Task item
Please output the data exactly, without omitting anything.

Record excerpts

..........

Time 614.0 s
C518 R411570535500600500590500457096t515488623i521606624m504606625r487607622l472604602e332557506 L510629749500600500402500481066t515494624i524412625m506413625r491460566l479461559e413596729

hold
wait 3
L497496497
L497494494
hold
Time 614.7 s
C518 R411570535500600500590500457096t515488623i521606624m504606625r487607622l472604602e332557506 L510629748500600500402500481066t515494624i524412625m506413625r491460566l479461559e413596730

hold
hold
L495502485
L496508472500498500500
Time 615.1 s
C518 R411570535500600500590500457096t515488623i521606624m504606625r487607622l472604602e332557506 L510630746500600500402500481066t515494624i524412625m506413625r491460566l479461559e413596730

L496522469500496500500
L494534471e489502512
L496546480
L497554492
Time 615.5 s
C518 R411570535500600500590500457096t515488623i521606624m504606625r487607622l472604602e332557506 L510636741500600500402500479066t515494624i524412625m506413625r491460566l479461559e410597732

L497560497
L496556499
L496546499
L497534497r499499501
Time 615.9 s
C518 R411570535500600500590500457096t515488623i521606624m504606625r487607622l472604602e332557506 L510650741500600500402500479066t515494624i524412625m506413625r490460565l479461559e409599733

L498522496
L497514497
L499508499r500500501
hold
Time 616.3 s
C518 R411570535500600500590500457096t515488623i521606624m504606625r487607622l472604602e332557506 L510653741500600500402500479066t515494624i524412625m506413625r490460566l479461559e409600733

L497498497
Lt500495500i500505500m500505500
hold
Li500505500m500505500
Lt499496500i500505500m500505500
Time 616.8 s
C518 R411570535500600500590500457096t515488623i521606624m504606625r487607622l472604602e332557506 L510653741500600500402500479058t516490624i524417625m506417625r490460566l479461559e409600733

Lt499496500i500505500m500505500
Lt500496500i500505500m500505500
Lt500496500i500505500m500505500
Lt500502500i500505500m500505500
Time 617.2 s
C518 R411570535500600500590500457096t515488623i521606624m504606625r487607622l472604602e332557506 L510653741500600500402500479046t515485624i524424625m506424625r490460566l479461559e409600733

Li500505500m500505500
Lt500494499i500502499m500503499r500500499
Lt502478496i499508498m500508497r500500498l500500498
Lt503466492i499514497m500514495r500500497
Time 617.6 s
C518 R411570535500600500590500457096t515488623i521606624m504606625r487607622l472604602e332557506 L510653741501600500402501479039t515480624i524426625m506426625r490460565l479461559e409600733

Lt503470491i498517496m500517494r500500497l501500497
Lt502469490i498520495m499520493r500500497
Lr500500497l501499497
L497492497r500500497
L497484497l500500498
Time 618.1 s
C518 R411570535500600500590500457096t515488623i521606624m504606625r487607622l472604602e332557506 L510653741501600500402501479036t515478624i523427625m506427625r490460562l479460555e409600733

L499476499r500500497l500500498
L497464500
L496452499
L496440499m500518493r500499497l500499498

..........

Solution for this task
Time 614.0 s
C518 R411570535500600500590500457096t515488623i521606624m504606625r487607622l472604602e332557506 L510629749500600500402500481066t515494624i524412625m506413625r491460566l479461559e413596729

hold
wait 3
L497496497
L497494494
hold
Time 614.7 s
C518 R411570535500600500590500457096t515488623i521606624m504606625r487607622l472604602e332557506 L510629748500600500402500481066t515494624i524412625m506413625r491460566l479461559e413596730

hold
hold
L495502485
L496508472500498500500
Time 615.1 s
C518 R411570535500600500590500457096t515488623i521606624m504606625r487607622l472604602e332557506 L510630746500600500402500481066t515494624i524412625m506413625r491460566l479461559e413596730

L496522469500496500500
L494534471e489502512
L496546480
L497554492
Time 615.5 s
C518 R411570535500600500590500457096t515488623i521606624m504606625r487607622l472604602e332557506 L510636741500600500402500479066t515494624i524412625m506413625r491460566l479461559e410597732

L497560497
L496556499
L496546499
L497534497r499499501
Time 615.9 s
C518 R411570535500600500590500457096t515488623i521606624m504606625r487607622l472604602e332557506 L510650741500600500402500479066t515494624i524412625m506413625r490460565l479461559e409599733

L498522496
L497514497
L499508499r500500501
hold
Time 616.3 s
C518 R411570535500600500590500457096t515488623i521606624m504606625r487607622l472604602e332557506 L510653741500600500402500479066t515494624i524412625m506413625r490460566l479461559e409600733

L497498497
Lt500495500i500505500m500505500
hold
Li500505500m500505500
Lt499496500i500505500m500505500
Time 616.8 s
C518 R411570535500600500590500457096t515488623i521606624m504606625r487607622l472604602e332557506 L510653741500600500402500479058t516490624i524417625m506417625r490460566l479461559e409600733

Lt499496500i500505500m500505500
Lt500496500i500505500m500505500
Lt500496500i500505500m500505500
Lt500502500i500505500m500505500
Time 617.2 s
C518 R411570535500600500590500457096t515488623i521606624m504606625r487607622l472604602e332557506 L510653741500600500402500479046t515485624i524424625m506424625r490460566l479461559e409600733

Li500505500m500505500
Lt500494499i500502499m500503499r500500499
Lt502478496i499508498m500508497r500500498l500500498
Lt503466492i499514497m500514495r500500497
Time 617.6 s
C518 R411570535500600500590500457096t515488623i521606624m504606625r487607622l472604602e332557506 L510653741501600500402501479039t515480624i524426625m506426625r490460565l479461559e409600733

Lt503470491i498517496m500517494r500500497l501500497
Lt502469490i498520495m499520493r500500497
Lr500500497l501499497
L497492497r500500497
L497484497l500500498
Time 618.1 s
C518 R411570535500600500590500457096t515488623i521606624m504606625r487607622l472604602e332557506 L510653741501600500402501479036t515478624i523427625m506427625r490460562l479460555e409600733

L499476499r500500497l500500498
L497464500
L496452499
L496440499m500518493r500499497l500499498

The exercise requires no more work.